2. Sudut Pandang Pancasila Terhadap Perilaku Seksual Menyimpang
Pancasila sebagai dasar negara kita mengajarkan nilai-nilai luhur. Sila pertama tentang Ketuhanan Yang Maha Esa mengajarkan kita untuk selalu mengikuti aturan Tuhan. Sila kedua tentang kemanusiaan mengajarkan kita saling menghormati, tetapi bukan berarti membenarkan setiap perilaku yang dianggap menyimpang dari fitrah kemanusiaan. Sementara itu, Sila ketiga "Persatuan Indonesia" sering dijadikan landasan argumentasi bahwa LGBT dapat memecah belah bangsa dan merusak nilai-nilai budaya yang menyatukan Indonesia, terutama karena dianggap sebagai "pengaruh asing" yang mengancam persatuan bangsa. Setiap sila dalam Pancasila pada dasarnya mengarahkan masyarakat untuk hidup sesuai dengan norma-norma luhur yang telah disepakati bersama.
3. Sudut Pandang Bahasa Terhadap Perilaku Seksual Menyimpang Bahasa
Indonesia sebagai alat komunikasi dan ekspresi budaya juga mencerminkan penolakan terhadap perilaku seksual menyimpang. Dalam bahasa kita, kata-kata seperti "keluarga", "suami-istri", dan "orangtua" selalu merujuk pada hubungan antara pria dan wanita. Ini menunjukkan bahwa masyarakat Indonesia telah memiliki pandangan yang jelas tentang apa yang dianggap sebagai hubungan normal, yang telah ada sejak lama.
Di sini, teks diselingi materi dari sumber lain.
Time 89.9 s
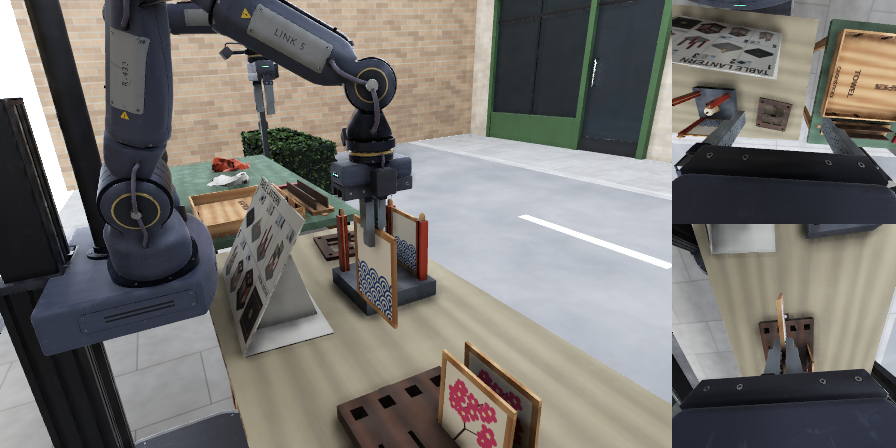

Setiap kata yang digunakan membawa makna tentang harmonisnya hubungan antar manusia yang sesuai dengan kodrat alam. Dampak Sosial Perilaku Menyimpang Dampak sosial dari perilaku seksual menyimpang sangatlah kompleks. Pertama, ia berpotensi merusak struktur keluarga tradisional yang selama ini menjadi tulang punggung masyarakat Indonesia. Konsep keluarga inti yang terdiri dari ayah, ibu, dan anak menjadi terancam eksistensinya. Kedua, risiko kesehatan reproduksi menjadi perhatian serius. Penularan penyakit menular seksual, khususnya HIV/AIDS. Individu dengan orientasi seksual di luar norma umum sering mengalami penolakan dan kesulitan dalam kehidupan sehari-hari. Mereka kerap menghadapi diskriminasi dari keluarga, lingkungan sosial, dan lembaga resmi, yang menyebabkan tekanan psikologis berkepanjangan. Akibatnya, mereka terpaksa menyembunyikan identitas diri, mengalami pengucilan sosial, dan kesulitan mendapatkan pekerjaan serta pengakuan.
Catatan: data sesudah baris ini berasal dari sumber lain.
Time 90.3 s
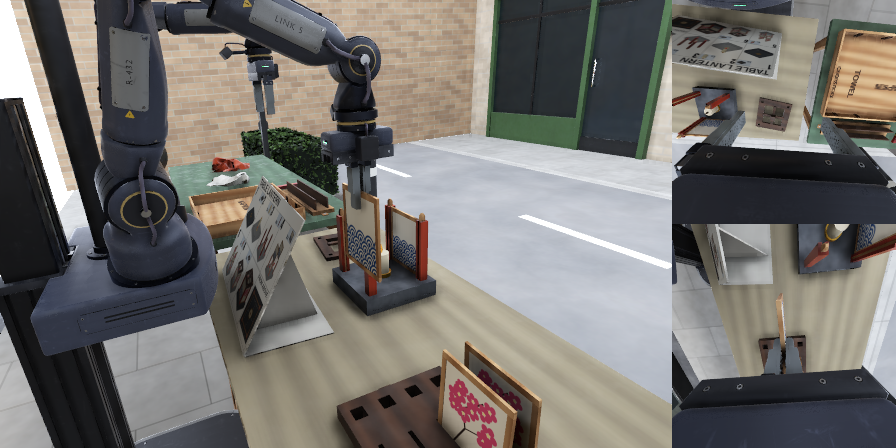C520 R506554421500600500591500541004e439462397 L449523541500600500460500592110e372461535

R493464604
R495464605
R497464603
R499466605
Negara Kesatuan Republik Indonesia memiliki sikap tegas melalui berbagai regulasi dan kebijakan. Undang-undang perkawinan dengan jelas hanya mengakui pernikahan antara laki-laki dan perempuan. Pemerintah konsisten membatasi ruang gerak kelompok yang dianggap melakukan penyimpangan seksual dan melindungi institusi keluarga tradisional sebagai fundamental pembangunan karakter bangsa. Penting untuk dipahami bahwa pandangan kontra terhadap perilaku seksual menyimpang bukanlah bentuk diskriminasi, melainkan upaya untuk mengembalikan individu pada fitrah dan martabat kemanusiaan yang sejati.